What do you currently have the autoscaling.knative.dev/scale-to-zero-pod-retention-period
field set to in your manifest? https://docs.coreweave.com/compass/online-inference#scale-to-zero
The top of my yaml file looks like this now:
apiVersion: serving.kubeflow.org/v1beta1
kind: InferenceService
metadata:
name: stable-diffusion6
annotations:
autoscaling.knative.dev/scale-to-zero-pod-retention-period: "1m5s"
But down scaling doesnt happen after 1minute 5sec
kubectl get pods
NAME READY STATUS RESTARTS AGE
stable-diffusion6-predictor-default-00001-deployment-6dc97q99tv 2/2 Running 0 7m6s
After ca 8 min (ca 6-7 min idle time), the pod is terminating
kubectl get pods
NAME READY STATUS RESTARTS AGE
stable-diffusion6-predictor-default-00001-deployment-6dc97q99tv 0/2 Terminating 0 8m6s
virt-launcher-stabel-diffusion-mqbbg 1/1 Running 0 12m
At what time did you do the last request? This doesn't look too bad to me.
the pod started when the request came in, so the last request started at age=0s. 6-7 min retention period is fine for me.
One more question though:
i am trying to deploy a knative service with mounted pvc.
this is my yaml:
apiVersion: serving.knative.dev/v1
kind: Service
metadata:
name: train-service-test
spec:
template:
spec:
containers:
- name: training-service-test
image: pkurzend/training-service-test:1
imagePullPolicy: IfNotPresent
env:
- name: EXAMPLE
value: "Python Sample v1"
volumeMounts:
- name: model-cache
mountPath: /mnt/models
volumes:
- name: model-cache
persistentVolumeClaim:
claimName: stable-diffusion-model-cache
When applying this error i keep getting this error
Error from server (BadRequest): error when creating "train-service.yaml": admission webhook "validation.webhook.serving.knative.dev" denied the request: validation failed: expected exactly one, got neither: spec.template.spec.volumes[0].configMap, spec.template.spec.volumes[0].emptyDir, spec.template.spec.volumes[0].projected, spec.template.spec.volumes[0].secret
So i think i have to enable some feature flags like documented here:
https://knative.dev/docs/serving/configuration/feature-flags/#kubernetes-persistentvolumeclaim-pvc
As i understand i am supposed to define some configMap with those keys and the value "enabled" So i applied this yaml file:
apiVersion: v1
kind: ConfigMap
metadata:
name: config-features
data:
kubernetes.podspec-persistent-volume-claim: "enabled"

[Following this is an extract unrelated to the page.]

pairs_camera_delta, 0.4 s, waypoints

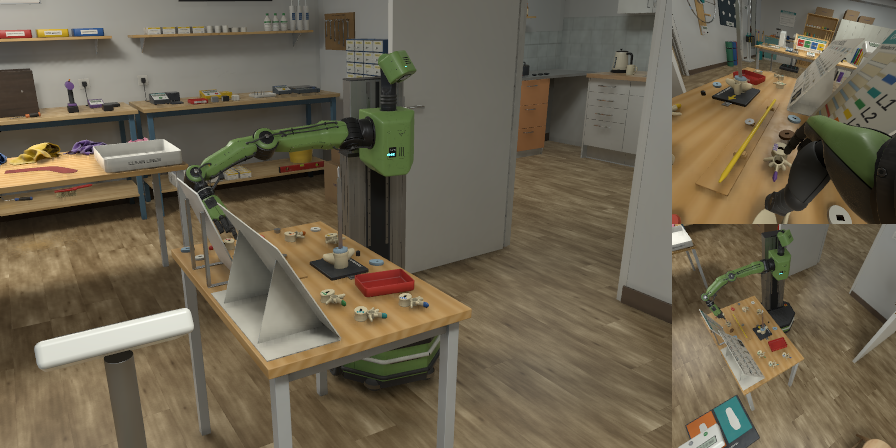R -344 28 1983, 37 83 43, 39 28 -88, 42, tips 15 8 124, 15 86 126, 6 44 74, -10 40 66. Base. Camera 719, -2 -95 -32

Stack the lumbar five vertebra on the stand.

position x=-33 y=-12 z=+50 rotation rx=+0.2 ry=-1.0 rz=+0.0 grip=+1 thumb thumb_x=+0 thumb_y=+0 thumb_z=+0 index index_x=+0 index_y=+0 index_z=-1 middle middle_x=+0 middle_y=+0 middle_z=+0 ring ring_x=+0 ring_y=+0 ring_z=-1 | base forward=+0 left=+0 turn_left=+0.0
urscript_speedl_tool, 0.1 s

kubernetes.podspec-persistent-volume-write: "enabled"
In the documentation it says, it should be done using the knative-service namespace, but i dont have access to it so i leave it blank.
But i keep getting the same error. Do you have any directions on how i can achieve to mount the pvc?
Thanks
You will have to use an InferenceService
to get PVC support currently. That's how our examples do it. With that said, you will get better performance by loading your models from object storage using our Tensorizer library into GPU memory. We are in the process of updating our SD examples to use the library.

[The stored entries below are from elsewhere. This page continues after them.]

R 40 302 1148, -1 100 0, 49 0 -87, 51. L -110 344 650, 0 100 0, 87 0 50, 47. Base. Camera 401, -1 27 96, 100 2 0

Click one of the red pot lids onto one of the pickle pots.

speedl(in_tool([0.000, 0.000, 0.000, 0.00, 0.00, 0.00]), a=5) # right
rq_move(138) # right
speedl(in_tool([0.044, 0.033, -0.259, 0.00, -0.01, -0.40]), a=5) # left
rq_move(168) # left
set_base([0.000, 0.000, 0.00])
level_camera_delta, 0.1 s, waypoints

I already have an inferenceService service running. But besides, i need an extra service to store some config in the pvc and then trigger a training job. The inferenceService only gives read access to the pvc, hence i am trying to mount the pvc.

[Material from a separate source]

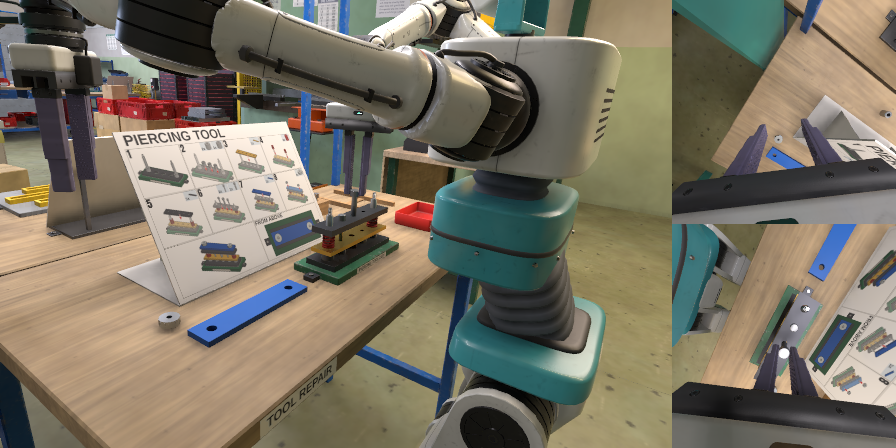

Writing to a PVC from an Inference Service is usually a big no-no, since they should be immutable and scale up/down as needed and if you write to the wrong place you'll be dealing with race conditions. Writing to object storage (if it's an object size set of data) or to something like REDIS (if it's more of a message queue type data) is a better pattern.
okay thank you, i will look into this
Hi, i got the redis to work, thank, I get permission errors when creating a job with the kubernetes python client from within the pod.
this is my code to create a job
from kubernetes import client, config, utils
@app.route('/start-training-job', methods = ['POST'])
def start_train_job():
...
config.load_incluster_config()
k8s_client = client.ApiClient()
job_configuration = {
"apiVersion": "batch/v1",
"kind": "Job",
"metadata": {
"name": "training-job"
},
"spec": {
"template": {
"spec": {
"containers": [
{
"name": "model-trainer",
"image": "pkurzend/training-job:2",
"imagePullPolicy": "IfNotPresent",
"command": [
"python3",
"./train.py",
"--user_id=philip",
"--model_name=test-model"
],
"env": [
{
"name": "HF_HOME",
"value": "/mnt/models/"
}
],
"volumeMounts": [
{
"name": "model-cache",
"mountPath": "/mnt/models"
}
],
"resources": {
"requests": {
"cpu": 6,
"memory": "32Gi",
"nvidia.com/gpu": 1
},
"limits": {
"cpu": 6,
"memory": "32Gi",
"nvidia.com/gpu": 1
}
}
}
],
"volumes": [
{
"name": "model-cache",
"persistentVolumeClaim": {
"claimName": "stable-diffusion-model-cache"
}
}
],
"affinity": {
"nodeAffinity": {
"requiredDuringSchedulingIgnoredDuringExecution": {
"nodeSelectorTerms": [
{
"matchExpressions": [
{
"key": "gpu.nvidia.com/class",
"operator": "In",
"values": [
"RTX_A5000"
]
},
{
"key": "topology.kubernetes.io/region",
"operator": "In",
"values": [
"ORD1"
]
}
]
}
]
}
}
},
"restartPolicy": "Never"
}
},
"backoffLimit": 2
}
}
utils.create_from_dict(k8s_client, job_configuration)
...
I get a permission error
Traceback (most recent call last):
File "/usr/local/lib/python3.11/site-packages/flask/app.py", line 2548, in __call__
return self.wsgi_app(environ, start_response)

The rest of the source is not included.